In un anno di emergenza pandemica e misure restrittive, il comparto del commercio perde il 6,8% a valori e l’8,5% a volumi, con i soli beni alimentari in controtendenza rispetto all’andamento complessivo (+4,5% nei fatturati e +3,8% nei pezzi). E’ la fotografia che l’Istat ha scattato nei giorni scorsi sulla base dei dati raccolti a gennaio: nel confronto annuo, dice l’analisi, i consumi di beni non alimentari nel settore retail scendono del 15,5% in valori e del 17,1% in volumi; in quello mensile (cioè gennaio 2021 su dicembre 2020) la contrazione è del 3 e del 3,9% rispettivamente.

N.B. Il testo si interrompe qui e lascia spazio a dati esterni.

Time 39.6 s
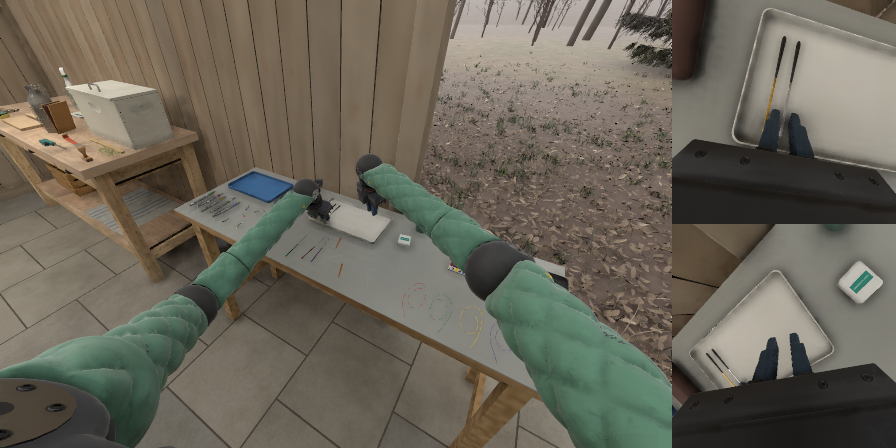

A soffrire di più, osserva l’Istat, sono le piccole superfici e gli specializzati, che risentono pesantemente della contrazione degli acquisti non alimentari; vendite in crescita, invece, nella grande distribuzione (+3,6%), dove a trainare sono soprattutto i discount di alimentari (+14,1%). Bene anche il commercio elettronico (+11,7%), com’era prevedibile considerato che tutto si è spostato in casa: smart working, didattica, tempo libero. Tutte le altre voci del commercio non alimentare sono negative, con forti perdite per calzature, articoli da viaggio, abbigliamento, giochi e giocattoli. Giù anche la cosmetica e il cura persona.

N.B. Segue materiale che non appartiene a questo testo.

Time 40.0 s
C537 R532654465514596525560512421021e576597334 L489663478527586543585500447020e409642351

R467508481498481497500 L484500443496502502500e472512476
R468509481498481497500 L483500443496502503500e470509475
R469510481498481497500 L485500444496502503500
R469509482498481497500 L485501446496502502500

«I dati dell’Istat» commenta il presidente del Codacons, Carlo Rienzi «certificano quale infleunza covid abbia avuto sulle abitudini dei consumatori, che sempre più numerosi guardano al prezzo per orientarsi nelle loro scelte: il ricorso massiccio al discount attesta il generale impoverimento delle famiglie». Oltre al canale discount, può mostrare dati nettamente positivi soltanto l’e-commerce, che in un anno cresce del 38,4%. «E’ la conferma» commenta Federconsumatori «del radicamento di abitudini che hanno conosciuto un forte exploit nel primo lockdown. Va messa sotto attenzione, invece, la grave crisi che sta investendo gli esercizi di piccole dimensioni e i negozi di vicinato, ossia i canali che durante e dopo il lockdown avevano rivelato tutta la loro utilità in termini di servizio di prossimità».